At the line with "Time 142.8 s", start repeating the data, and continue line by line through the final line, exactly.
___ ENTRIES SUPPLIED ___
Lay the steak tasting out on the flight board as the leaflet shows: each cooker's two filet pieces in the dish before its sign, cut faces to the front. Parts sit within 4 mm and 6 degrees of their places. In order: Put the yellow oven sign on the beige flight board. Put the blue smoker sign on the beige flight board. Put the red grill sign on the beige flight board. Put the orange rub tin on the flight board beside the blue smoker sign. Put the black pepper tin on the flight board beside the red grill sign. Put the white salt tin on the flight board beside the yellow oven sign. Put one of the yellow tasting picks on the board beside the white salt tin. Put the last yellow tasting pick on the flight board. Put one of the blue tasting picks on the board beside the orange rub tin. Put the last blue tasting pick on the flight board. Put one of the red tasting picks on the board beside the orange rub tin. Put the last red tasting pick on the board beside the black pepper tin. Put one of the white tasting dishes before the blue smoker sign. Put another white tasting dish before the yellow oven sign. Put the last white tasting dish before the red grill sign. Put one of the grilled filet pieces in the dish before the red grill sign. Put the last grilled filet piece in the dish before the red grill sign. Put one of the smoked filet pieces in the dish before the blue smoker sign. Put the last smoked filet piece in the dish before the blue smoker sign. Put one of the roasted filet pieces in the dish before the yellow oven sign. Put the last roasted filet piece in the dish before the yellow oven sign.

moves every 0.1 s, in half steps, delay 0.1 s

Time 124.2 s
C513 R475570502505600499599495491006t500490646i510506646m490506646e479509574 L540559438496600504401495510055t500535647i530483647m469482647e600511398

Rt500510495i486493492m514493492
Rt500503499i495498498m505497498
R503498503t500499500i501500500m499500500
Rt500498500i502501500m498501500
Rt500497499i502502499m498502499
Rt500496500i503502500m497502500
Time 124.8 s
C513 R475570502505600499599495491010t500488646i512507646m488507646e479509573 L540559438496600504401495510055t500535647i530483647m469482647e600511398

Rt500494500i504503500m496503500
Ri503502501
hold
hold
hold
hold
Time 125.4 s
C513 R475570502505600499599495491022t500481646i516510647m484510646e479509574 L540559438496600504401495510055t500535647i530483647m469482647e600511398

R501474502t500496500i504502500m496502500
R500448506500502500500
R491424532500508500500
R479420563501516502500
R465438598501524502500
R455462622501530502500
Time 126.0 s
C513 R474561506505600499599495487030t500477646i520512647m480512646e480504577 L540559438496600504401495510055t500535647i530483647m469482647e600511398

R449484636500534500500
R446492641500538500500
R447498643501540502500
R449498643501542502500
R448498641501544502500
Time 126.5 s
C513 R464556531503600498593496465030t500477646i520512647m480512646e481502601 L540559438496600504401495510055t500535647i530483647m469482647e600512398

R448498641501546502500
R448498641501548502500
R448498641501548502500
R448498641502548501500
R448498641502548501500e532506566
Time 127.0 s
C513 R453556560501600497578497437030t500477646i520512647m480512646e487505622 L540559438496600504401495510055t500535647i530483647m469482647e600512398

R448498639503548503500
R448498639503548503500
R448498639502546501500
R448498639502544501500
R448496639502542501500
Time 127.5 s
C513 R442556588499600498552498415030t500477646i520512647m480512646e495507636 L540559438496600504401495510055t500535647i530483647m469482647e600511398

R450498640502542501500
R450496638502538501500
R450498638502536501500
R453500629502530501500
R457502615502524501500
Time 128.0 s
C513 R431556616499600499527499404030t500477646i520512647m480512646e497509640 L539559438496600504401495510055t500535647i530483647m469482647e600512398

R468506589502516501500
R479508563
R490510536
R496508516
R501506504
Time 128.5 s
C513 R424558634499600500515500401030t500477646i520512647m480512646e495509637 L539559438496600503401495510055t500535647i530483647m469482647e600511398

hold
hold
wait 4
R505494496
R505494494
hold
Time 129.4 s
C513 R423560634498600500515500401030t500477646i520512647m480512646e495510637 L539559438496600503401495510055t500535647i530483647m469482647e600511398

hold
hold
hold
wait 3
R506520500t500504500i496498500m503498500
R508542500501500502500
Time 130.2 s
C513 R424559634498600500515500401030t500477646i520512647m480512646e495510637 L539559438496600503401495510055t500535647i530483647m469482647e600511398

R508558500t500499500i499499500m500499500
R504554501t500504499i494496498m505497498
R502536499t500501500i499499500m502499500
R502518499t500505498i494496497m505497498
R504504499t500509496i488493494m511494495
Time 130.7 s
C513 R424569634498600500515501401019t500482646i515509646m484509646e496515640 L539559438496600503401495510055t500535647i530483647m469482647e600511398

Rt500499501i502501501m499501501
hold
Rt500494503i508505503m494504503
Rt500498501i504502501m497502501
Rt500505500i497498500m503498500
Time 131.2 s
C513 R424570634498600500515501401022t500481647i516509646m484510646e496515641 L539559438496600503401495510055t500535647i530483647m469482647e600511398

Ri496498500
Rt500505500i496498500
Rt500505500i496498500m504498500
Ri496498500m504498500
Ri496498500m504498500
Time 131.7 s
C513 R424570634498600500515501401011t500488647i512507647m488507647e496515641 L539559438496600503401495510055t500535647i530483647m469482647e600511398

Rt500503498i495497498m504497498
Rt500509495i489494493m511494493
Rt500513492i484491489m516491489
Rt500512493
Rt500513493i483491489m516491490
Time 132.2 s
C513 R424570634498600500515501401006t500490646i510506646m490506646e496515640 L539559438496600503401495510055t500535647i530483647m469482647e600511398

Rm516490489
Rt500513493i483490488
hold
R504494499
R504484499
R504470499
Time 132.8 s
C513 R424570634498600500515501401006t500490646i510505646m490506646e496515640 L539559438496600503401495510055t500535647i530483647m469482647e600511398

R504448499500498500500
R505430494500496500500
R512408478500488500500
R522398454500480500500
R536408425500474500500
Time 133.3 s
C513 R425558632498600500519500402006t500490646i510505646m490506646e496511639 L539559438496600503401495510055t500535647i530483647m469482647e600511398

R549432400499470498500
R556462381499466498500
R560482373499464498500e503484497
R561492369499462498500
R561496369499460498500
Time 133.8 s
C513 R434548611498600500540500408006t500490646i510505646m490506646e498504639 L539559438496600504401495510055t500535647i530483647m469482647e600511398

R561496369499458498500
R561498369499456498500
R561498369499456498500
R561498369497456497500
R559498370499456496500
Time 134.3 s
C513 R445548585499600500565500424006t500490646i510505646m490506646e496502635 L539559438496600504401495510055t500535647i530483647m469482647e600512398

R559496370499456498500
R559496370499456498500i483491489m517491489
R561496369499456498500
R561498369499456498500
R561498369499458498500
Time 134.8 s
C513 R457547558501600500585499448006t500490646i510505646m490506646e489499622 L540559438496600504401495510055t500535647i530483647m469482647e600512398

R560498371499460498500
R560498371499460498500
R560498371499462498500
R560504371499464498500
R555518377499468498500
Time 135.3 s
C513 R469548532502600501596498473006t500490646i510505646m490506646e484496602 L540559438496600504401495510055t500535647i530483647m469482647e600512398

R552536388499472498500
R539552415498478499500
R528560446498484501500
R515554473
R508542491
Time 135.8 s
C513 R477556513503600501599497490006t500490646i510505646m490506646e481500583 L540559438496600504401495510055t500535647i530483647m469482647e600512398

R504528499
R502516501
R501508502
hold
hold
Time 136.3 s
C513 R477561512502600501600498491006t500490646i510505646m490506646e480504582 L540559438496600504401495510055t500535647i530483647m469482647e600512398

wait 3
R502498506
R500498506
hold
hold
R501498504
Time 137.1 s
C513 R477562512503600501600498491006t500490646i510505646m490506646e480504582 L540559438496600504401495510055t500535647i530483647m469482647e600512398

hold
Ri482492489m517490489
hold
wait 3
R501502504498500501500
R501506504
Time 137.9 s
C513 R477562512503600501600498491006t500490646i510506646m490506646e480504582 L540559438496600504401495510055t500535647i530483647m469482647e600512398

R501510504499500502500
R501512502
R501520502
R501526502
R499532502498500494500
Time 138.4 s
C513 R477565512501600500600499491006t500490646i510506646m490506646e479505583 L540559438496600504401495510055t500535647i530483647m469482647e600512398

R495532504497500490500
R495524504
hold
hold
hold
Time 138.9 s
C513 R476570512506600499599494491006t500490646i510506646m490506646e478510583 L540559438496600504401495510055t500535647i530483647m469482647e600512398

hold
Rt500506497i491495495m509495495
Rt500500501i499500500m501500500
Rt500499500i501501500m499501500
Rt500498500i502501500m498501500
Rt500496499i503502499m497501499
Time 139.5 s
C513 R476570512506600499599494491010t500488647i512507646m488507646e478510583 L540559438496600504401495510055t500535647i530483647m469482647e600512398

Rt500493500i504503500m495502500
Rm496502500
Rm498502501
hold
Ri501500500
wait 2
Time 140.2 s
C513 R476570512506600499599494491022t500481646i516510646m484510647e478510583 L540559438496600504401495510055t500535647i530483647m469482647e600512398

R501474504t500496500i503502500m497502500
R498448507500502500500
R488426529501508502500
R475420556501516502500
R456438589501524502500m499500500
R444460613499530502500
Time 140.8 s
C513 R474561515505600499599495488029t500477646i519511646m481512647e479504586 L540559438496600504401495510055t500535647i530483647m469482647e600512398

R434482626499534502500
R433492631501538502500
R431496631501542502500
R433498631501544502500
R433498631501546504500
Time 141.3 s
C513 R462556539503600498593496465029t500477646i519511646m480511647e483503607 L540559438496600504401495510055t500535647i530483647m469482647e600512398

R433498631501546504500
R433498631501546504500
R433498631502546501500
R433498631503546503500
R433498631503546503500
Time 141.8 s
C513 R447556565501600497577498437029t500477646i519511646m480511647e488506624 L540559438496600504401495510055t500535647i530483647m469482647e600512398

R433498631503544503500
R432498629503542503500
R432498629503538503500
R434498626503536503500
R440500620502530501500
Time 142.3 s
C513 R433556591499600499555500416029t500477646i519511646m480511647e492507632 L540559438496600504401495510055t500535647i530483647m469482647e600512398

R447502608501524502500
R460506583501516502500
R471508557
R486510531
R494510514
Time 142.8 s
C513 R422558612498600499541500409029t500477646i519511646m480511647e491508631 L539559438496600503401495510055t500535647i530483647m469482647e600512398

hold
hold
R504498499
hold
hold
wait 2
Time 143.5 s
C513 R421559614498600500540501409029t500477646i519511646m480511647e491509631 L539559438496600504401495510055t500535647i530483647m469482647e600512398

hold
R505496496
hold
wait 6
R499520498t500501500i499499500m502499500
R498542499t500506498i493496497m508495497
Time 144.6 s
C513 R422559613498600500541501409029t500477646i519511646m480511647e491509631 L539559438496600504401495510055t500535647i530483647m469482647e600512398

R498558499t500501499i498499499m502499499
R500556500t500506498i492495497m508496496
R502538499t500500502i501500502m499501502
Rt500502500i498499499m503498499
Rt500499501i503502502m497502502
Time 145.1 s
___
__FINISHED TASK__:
Time 142.8 s
C513 R422558612498600499541500409029t500477646i519511646m480511647e491508631 L539559438496600503401495510055t500535647i530483647m469482647e600512398

hold
hold
R504498499
hold
hold
wait 2
Time 143.5 s
C513 R421559614498600500540501409029t500477646i519511646m480511647e491509631 L539559438496600504401495510055t500535647i530483647m469482647e600512398

hold
R505496496
hold
wait 6
R499520498t500501500i499499500m502499500
R498542499t500506498i493496497m508495497
Time 144.6 s
C513 R422559613498600500541501409029t500477646i519511646m480511647e491509631 L539559438496600504401495510055t500535647i530483647m469482647e600512398

R498558499t500501499i498499499m502499499
R500556500t500506498i492495497m508496496
R502538499t500500502i501500502m499501502
Rt500502500i498499499m503498499
Rt500499501i503502502m497502502
Time 145.1 s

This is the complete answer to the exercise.